The mission of Science & Global Security is to provide scientific and technical analysis in support of policy initiatives in international security, arms control, and disarmament. Indeed, many international security issues have a strong technical component. At the same time, purely technical solutions rarely exist. In most cases, technology serves as a tool that opens space for political decisions, compromises, and agreements. The opposite is also true--political environment can shape our understanding of the role of technology and expand (or narrow) the range of technical solutions that can be implemented in practice. This interaction is what makes the technical analysis of international security issues both important and challenging. This challenge is illustrated by the two papers published in this issue.
In the opening article of the issue, "Computational Fluid Dynamics Analysis of the Infrared Emission from a Generic Hypersonic Glide Vehicle" by Graham V. Candler and Ivett A. Leyva, the authors address the visibility of a glide vehicle to space-based infrared sensors using computational fluid dynamics to model the vehicle's flight. This seemingly narrow technical issue is quite important for assessing the potential role of hypersonic gliders as a weapon delivery system.

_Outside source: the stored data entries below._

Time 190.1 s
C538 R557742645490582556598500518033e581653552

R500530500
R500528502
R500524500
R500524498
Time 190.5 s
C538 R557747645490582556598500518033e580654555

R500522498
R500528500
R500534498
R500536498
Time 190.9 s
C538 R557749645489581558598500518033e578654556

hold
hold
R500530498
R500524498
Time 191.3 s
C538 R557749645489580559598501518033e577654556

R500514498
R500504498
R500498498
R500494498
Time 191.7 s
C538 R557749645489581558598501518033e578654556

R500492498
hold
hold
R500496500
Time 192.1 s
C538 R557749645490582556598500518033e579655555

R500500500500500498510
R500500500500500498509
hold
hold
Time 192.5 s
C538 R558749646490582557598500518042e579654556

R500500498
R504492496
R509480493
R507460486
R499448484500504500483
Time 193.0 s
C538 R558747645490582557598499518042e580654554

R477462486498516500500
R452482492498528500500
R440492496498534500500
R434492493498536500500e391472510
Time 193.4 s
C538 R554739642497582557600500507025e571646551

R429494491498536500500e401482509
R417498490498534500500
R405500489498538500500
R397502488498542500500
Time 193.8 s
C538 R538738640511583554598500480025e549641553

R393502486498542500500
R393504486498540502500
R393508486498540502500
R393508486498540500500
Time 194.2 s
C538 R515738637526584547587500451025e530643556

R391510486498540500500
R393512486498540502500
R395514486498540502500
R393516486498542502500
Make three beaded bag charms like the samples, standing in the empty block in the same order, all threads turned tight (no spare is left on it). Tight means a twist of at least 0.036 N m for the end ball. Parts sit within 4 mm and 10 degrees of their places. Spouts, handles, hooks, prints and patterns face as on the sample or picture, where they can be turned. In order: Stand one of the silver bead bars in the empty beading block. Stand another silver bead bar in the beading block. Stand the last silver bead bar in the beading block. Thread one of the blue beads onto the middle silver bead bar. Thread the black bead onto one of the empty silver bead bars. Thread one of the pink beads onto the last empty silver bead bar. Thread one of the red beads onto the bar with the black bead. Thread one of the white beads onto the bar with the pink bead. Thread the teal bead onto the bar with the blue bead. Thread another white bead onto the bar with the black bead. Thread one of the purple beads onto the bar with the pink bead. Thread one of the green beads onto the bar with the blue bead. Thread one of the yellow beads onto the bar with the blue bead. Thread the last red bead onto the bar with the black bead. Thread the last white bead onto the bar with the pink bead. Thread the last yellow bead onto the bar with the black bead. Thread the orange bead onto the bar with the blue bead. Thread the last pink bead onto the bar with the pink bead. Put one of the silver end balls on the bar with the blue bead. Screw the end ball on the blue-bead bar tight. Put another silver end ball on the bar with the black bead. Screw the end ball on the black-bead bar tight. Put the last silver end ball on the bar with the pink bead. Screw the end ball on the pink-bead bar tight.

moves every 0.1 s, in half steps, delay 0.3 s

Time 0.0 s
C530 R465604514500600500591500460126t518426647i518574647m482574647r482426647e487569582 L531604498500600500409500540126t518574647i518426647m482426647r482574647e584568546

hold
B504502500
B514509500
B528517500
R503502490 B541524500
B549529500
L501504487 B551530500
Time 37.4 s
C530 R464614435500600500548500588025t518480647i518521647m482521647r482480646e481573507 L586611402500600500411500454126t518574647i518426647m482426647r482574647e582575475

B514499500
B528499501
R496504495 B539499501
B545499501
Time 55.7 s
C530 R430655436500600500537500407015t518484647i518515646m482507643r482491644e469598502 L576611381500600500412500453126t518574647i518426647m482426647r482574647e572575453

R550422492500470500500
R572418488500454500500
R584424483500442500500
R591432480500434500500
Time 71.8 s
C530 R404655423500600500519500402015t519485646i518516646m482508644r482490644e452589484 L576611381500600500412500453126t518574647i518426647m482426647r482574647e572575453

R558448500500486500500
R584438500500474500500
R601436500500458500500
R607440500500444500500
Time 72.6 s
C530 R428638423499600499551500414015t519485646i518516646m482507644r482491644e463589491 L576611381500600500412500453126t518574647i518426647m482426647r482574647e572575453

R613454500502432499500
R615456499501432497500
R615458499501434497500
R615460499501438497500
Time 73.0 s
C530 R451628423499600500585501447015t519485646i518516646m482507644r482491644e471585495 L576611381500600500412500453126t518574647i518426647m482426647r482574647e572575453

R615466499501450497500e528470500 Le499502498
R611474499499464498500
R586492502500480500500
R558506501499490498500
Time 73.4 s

The relative difficulty of detecting these gliders by the existing early-warning systems is often presented as their distinct advantage. It also provides arguments for proponents of developing new tools to detect ballistic missiles and gliders from space. Overall, it contributes to the notion that hypersonic glide vehicles have a qualitative advantage over traditional ballistic missiles. This notion, of course, has been contested on technical as well as political grounds. For example, in a 2020 Science & Global Security paper "Modelling the Performance of Hypersonic Boost-Glide Missiles" Cameron L. Tracy and David Wright argued that in most cases the capabilities of hypersonic gliders are comparable to those of traditional ballistic missiles. One element of that analysis examined the visibility of hypersonic gliders and concluded that the detection is well within the capability of the existing space-based sensors.
The computational fluid dynamics analysis performed by Candler and Leyva suggests that the infrared emissions of a hypersonic glide vehicle during the glide phase would be lower than those predicted by the model used by Tracy and Wright. As a result, the vehicle might not be reliably detected by the older DSP early-warning satellites. However, sensors of the newer SBIRS satellites would still be able to see the glider. The computational fluid dynamics analysis also provides some important insights into the parameters of the glider's flight and challenges some of the assumptions made in the earlier analysis.
The editors invited Tracy and Wright to submit a response which will be published in an upcoming issue of the journal. An open discussion of technical aspects of an issue is the most reliable way of getting better understanding of its political implications.
In "Mining for the Bomb: The Vulnerability of Buried Plutonium to Clandestine Recovery" Cameron Tracy and Rodney Ewing examine various aspects of an issue that is at the center of the effort to eliminate military usable fissile materials. In the 1990s, the United States and Russia each committed to dispose of 34 metric tons of weapon-grade plutonium. Disposal, however, proved to be a difficult technical and political task. The technical aspects of the problem have been extensively covered by Science & Global Security since its inception more than thirty years ago.
Experts in the two countries have always disagreed on what method of disposition can be considered irreversible. Russia has long maintained that burying plutonium underground does not provide a sufficient barrier to recover the material. The authors show that this argument is technically correct, and that plutonium is indeed vulnerable to clandestine recovery using existing engineering techniques. They also demonstrate that the nature of disagreement, which eventually contributed to the collapse of the bilateral plutonium disposition agreement, is not purely technical.
The different approaches to disposition reflect the different technological frames that exist in Russia and the United States. While Russian experts consider plutonium a valuable resource, in the United States plutonium is treated as waste. Any solution to the plutonium disposition problem must recognize these differences and take them fully into account. One can also add that these technological frames are embedded in a larger political framework. There are examples in the history of U.S.-Russian arms control where a favorable political environment made it possible to find solutions to difficult technical problems. The authors of the article offer some ideas that can help address concerns about the potential recovery of buried plutonium.